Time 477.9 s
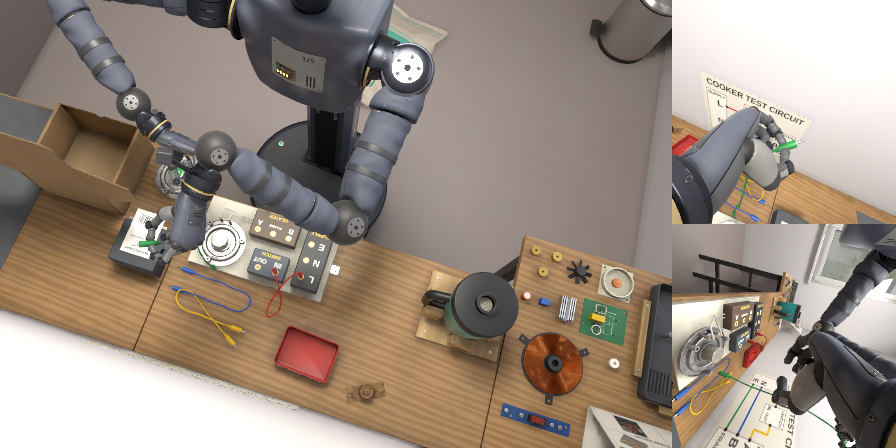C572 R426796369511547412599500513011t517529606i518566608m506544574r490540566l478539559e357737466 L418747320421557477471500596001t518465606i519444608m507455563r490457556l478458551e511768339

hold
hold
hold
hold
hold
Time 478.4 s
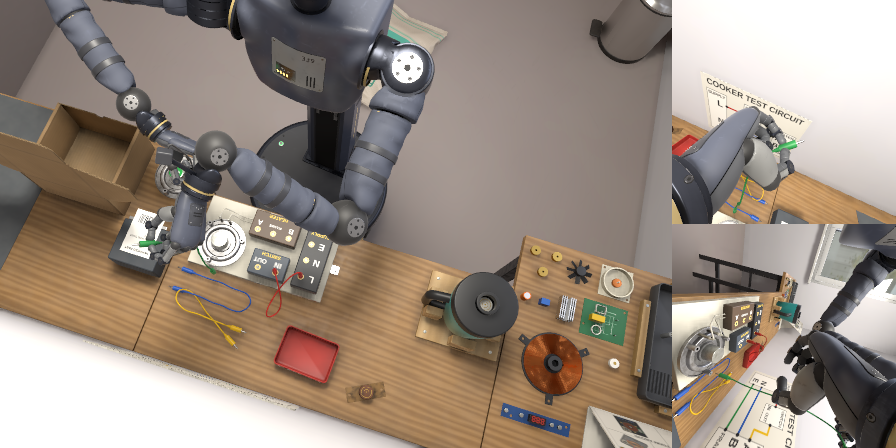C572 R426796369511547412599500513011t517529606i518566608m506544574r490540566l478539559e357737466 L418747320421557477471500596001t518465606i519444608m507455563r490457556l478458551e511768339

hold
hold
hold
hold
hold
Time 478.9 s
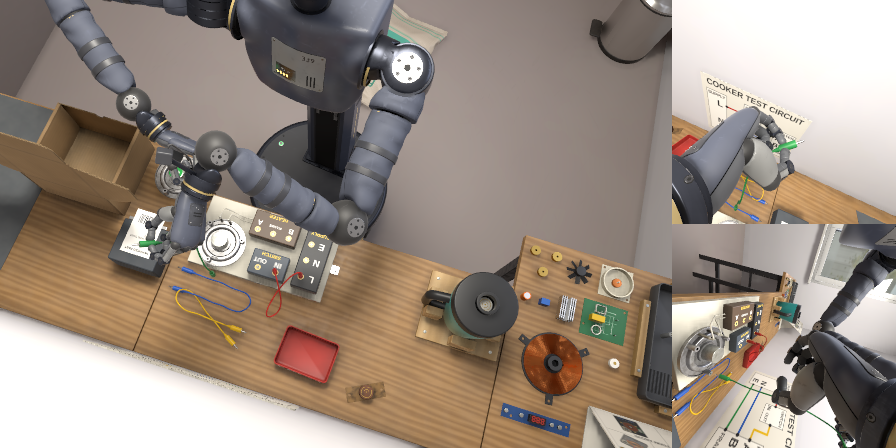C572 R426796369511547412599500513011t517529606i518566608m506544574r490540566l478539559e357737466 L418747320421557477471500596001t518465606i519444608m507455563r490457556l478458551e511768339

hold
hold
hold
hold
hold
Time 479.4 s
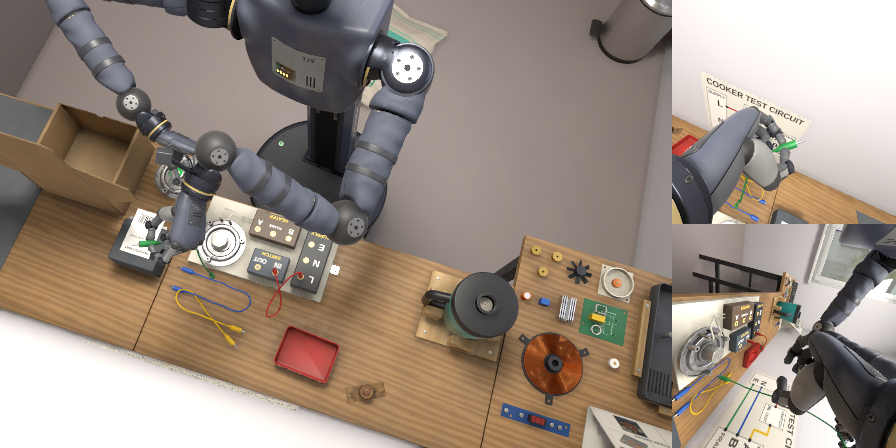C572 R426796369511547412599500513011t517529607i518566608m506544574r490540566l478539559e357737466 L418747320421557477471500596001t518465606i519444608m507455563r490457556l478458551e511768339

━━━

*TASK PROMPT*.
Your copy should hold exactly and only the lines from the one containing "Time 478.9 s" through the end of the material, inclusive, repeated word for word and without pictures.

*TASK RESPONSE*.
Time 478.9 s
C572 R426796369511547412599500513011t517529606i518566608m506544574r490540566l478539559e357737466 L418747320421557477471500596001t518465606i519444608m507455563r490457556l478458551e511768339

hold
hold
hold
hold
hold
Time 479.4 s
C572 R426796369511547412599500513011t517529607i518566608m506544574r490540566l478539559e357737466 L418747320421557477471500596001t518465606i519444608m507455563r490457556l478458551e511768339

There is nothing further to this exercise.